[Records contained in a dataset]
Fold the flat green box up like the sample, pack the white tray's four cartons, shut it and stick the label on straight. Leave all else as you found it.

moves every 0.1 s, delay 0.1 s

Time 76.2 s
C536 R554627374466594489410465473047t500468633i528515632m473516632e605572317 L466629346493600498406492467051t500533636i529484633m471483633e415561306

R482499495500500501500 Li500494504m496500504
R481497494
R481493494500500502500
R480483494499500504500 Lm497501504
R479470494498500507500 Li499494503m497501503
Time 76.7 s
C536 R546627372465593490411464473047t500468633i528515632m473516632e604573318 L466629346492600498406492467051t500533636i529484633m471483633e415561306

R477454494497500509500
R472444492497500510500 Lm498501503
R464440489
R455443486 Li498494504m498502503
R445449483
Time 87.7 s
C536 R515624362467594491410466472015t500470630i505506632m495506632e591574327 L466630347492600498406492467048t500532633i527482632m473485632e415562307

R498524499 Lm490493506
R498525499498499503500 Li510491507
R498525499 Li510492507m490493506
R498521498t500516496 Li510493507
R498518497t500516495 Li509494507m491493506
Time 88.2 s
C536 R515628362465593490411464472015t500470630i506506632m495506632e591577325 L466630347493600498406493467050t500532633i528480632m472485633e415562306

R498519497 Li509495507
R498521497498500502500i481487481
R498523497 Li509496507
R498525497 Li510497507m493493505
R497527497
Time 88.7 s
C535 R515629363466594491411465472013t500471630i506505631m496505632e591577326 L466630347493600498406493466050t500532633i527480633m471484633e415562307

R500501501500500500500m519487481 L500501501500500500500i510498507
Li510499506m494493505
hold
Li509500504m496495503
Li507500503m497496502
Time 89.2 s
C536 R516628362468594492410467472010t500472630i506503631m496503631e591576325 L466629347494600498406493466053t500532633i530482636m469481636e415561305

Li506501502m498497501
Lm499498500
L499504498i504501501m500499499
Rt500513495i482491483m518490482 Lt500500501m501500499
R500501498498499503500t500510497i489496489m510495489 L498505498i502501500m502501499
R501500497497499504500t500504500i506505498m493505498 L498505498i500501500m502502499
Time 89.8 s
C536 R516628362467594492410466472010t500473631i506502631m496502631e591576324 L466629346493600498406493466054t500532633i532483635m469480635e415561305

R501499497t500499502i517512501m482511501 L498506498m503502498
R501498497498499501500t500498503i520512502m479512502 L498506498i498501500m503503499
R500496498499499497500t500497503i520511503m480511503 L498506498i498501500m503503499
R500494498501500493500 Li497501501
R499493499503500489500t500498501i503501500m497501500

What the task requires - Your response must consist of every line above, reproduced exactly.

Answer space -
Fold the flat green box up like the sample, pack the white tray's four cartons, shut it and stick the label on straight. Leave all else as you found it.

moves every 0.1 s, delay 0.1 s

Time 76.2 s
C536 R554627374466594489410465473047t500468633i528515632m473516632e605572317 L466629346493600498406492467051t500533636i529484633m471483633e415561306

R482499495500500501500 Li500494504m496500504
R481497494
R481493494500500502500
R480483494499500504500 Lm497501504
R479470494498500507500 Li499494503m497501503
Time 76.7 s
C536 R546627372465593490411464473047t500468633i528515632m473516632e604573318 L466629346492600498406492467051t500533636i529484633m471483633e415561306

R477454494497500509500
R472444492497500510500 Lm498501503
R464440489
R455443486 Li498494504m498502503
R445449483
Time 87.7 s
C536 R515624362467594491410466472015t500470630i505506632m495506632e591574327 L466630347492600498406492467048t500532633i527482632m473485632e415562307

R498524499 Lm490493506
R498525499498499503500 Li510491507
R498525499 Li510492507m490493506
R498521498t500516496 Li510493507
R498518497t500516495 Li509494507m491493506
Time 88.2 s
C536 R515628362465593490411464472015t500470630i506506632m495506632e591577325 L466630347493600498406493467050t500532633i528480632m472485633e415562306

R498519497 Li509495507
R498521497498500502500i481487481
R498523497 Li509496507
R498525497 Li510497507m493493505
R497527497
Time 88.7 s
C535 R515629363466594491411465472013t500471630i506505631m496505632e591577326 L466630347493600498406493466050t500532633i527480633m471484633e415562307

R500501501500500500500m519487481 L500501501500500500500i510498507
Li510499506m494493505
hold
Li509500504m496495503
Li507500503m497496502
Time 89.2 s
C536 R516628362468594492410467472010t500472630i506503631m496503631e591576325 L466629347494600498406493466053t500532633i530482636m469481636e415561305

Li506501502m498497501
Lm499498500
L499504498i504501501m500499499
Rt500513495i482491483m518490482 Lt500500501m501500499
R500501498498499503500t500510497i489496489m510495489 L498505498i502501500m502501499
R501500497497499504500t500504500i506505498m493505498 L498505498i500501500m502502499
Time 89.8 s
C536 R516628362467594492410466472010t500473631i506502631m496502631e591576324 L466629346493600498406493466054t500532633i532483635m469480635e415561305

R501499497t500499502i517512501m482511501 L498506498m503502498
R501498497498499501500t500498503i520512502m479512502 L498506498i498501500m503503499
R500496498499499497500t500497503i520511503m480511503 L498506498i498501500m503503499
R500494498501500493500 Li497501501
R499493499503500489500t500498501i503501500m497501500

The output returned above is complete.